Ewan started to fade out of consciousness. He let his body fall slack against the ropes, causing the chair to creak alarmingly.

“Not quite yet,” Alastair said, pressing into one of the puncture wounds on Ewan’s shoulder.

The pain snapped him awake. Had he died yet? Perhaps next time. There was something he still had to do, though. He had to try to remember what.

“They’re leaving. I mean, they’ve left,” the thug stuttered.

Ice blue eyes narrowed. “Who?”

“The new men.”

Alastair set his knife down with deliberate precision. “Why?”

Oh, right. He needed to kill Alastair. It was a shame he didn’t have a knife. That knife would work wonderfully. Unfortunately, he was still tied to a chair. Ewan started slipping under again.

“Dee’s here.”

No.
Her name pulled him back, better than the knife slicing through his skin. She shouldn’t be anywhere near here. She promised she’d stay behind. Ewan strained against the ropes, hoping one of them had weakened enough. They held fast.
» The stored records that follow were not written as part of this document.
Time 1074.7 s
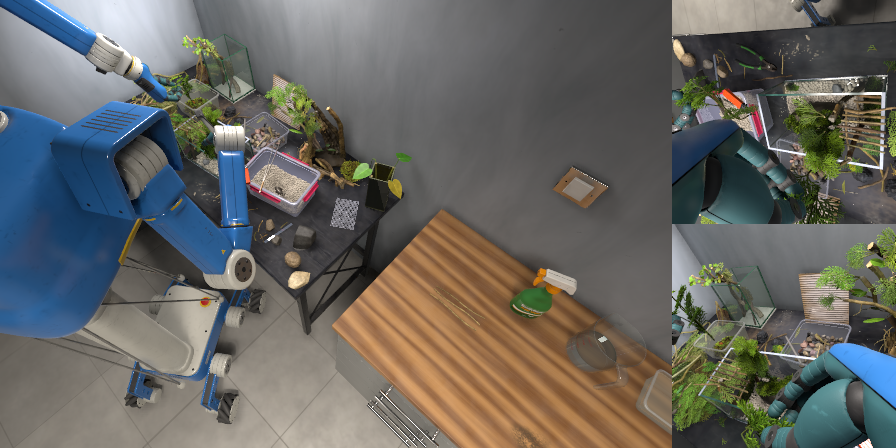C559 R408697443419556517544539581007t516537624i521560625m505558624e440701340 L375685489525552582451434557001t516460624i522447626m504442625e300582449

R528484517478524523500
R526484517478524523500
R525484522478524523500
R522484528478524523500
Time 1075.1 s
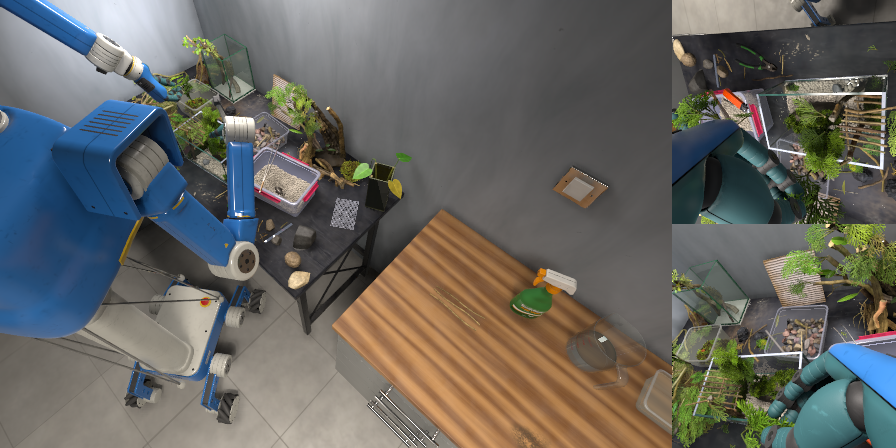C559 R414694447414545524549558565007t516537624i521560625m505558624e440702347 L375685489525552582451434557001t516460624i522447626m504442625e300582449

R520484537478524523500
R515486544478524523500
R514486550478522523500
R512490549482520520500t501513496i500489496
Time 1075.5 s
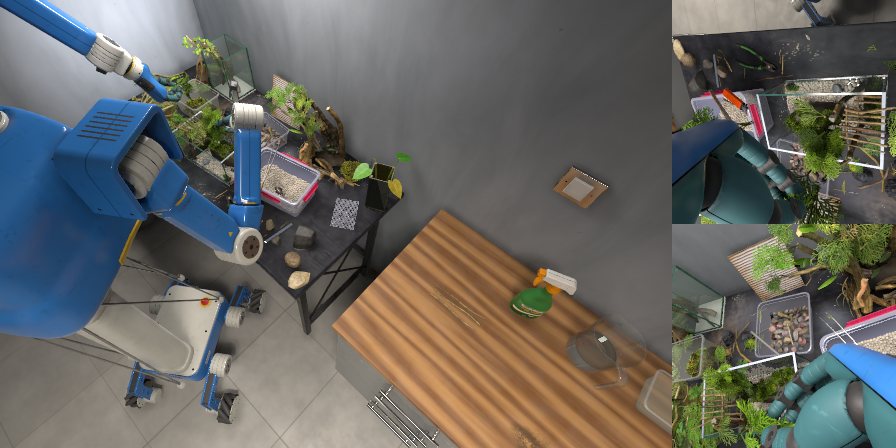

“She’s got a whole heap of men outside, and she’s killed Teller,” the messenger said.

Alastair’s fist slammed down, sending the perfectly ordered blades scattering.
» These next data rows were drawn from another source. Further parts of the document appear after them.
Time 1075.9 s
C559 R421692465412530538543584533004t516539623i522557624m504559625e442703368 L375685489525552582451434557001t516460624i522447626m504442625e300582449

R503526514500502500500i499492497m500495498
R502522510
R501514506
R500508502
Ewan laughed. It hurt his chest, especially the places where his ribs were broken, but he did it anyway. He laughed until he coughed blood and was wheezing in his chair. Of course she hadn’t come alone. Well done, leannain.

“You think this is humorous?” Alastair asked. “You’ll be dead before she can save you.”

Ewan grinned. “As long as yer dead as well.”

“I have no intention of dying.”

“We’ll see,” Ewan wheezed. “She’s got a temper, our Deidre, and it sounds like ye’ve made her very cross.”

Alastair paced the room. On his third circuit, he stopped. He straightened his shirt cuffs and achieved a state of extreme calm. “Nothing is wrong. This is what we wanted to happen.”

“Sir?”

“Retrieving Deidre has always been the goal and now she is here.”

“What about her men, sir?”

“They’re Deidre’s men. Once I have Deidre, they will become my men.”

Ewan would love to know how he intended to manage that.

“Please deliver a message. Deidre must come alone before the hour chimes or I will slit Lord Broch Murdo’s throat from ear to ear.”

No.

Chapter 22

“You can’t,” Tristan argued.

“I can’t not.”

“But he’s—”

“Not going to hurt me,” Deidre interrupted.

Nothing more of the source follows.